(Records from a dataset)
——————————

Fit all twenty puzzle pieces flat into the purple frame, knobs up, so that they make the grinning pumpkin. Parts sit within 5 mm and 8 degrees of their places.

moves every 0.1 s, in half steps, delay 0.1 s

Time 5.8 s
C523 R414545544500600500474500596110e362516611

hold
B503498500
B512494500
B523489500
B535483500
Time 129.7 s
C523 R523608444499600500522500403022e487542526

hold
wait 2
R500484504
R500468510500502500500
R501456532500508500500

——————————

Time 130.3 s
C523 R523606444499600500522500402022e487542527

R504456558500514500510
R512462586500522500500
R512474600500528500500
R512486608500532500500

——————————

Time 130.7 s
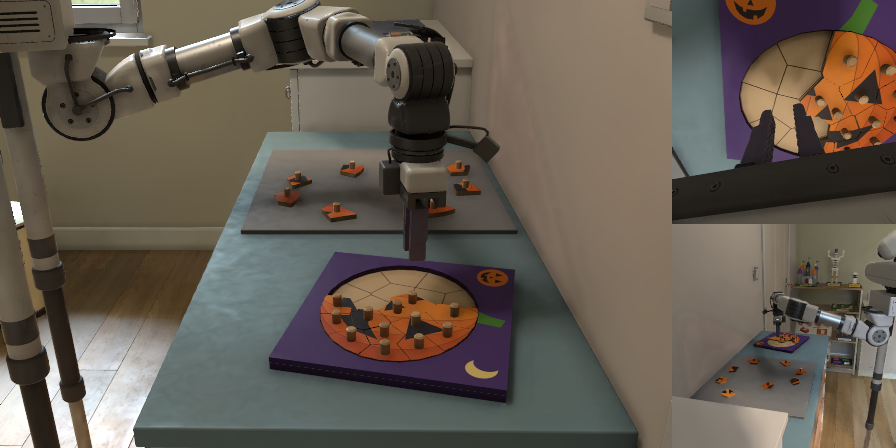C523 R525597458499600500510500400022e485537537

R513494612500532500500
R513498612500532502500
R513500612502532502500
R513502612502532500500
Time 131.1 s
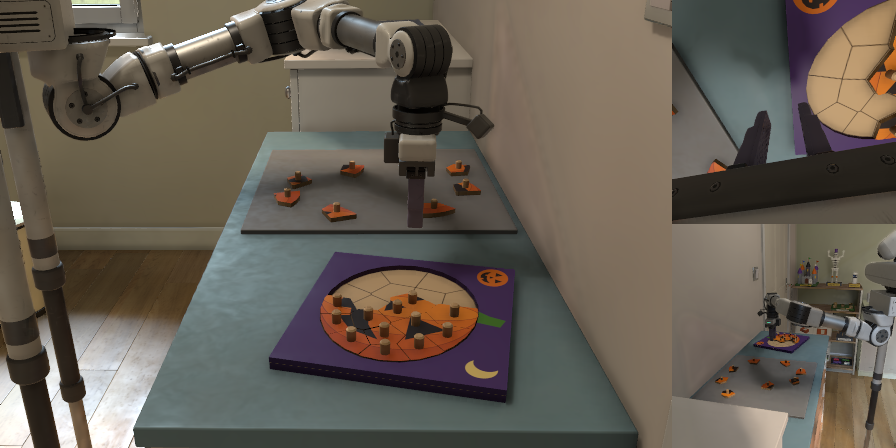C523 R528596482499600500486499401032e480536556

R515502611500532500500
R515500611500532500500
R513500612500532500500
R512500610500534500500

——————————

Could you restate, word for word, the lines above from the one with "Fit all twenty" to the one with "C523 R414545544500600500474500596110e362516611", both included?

Fit all twenty puzzle pieces flat into the purple frame, knobs up, so that they make the grinning pumpkin. Parts sit within 5 mm and 8 degrees of their places.

moves every 0.1 s, in half steps, delay 0.1 s

Time 5.8 s
C523 R414545544500600500474500596110e362516611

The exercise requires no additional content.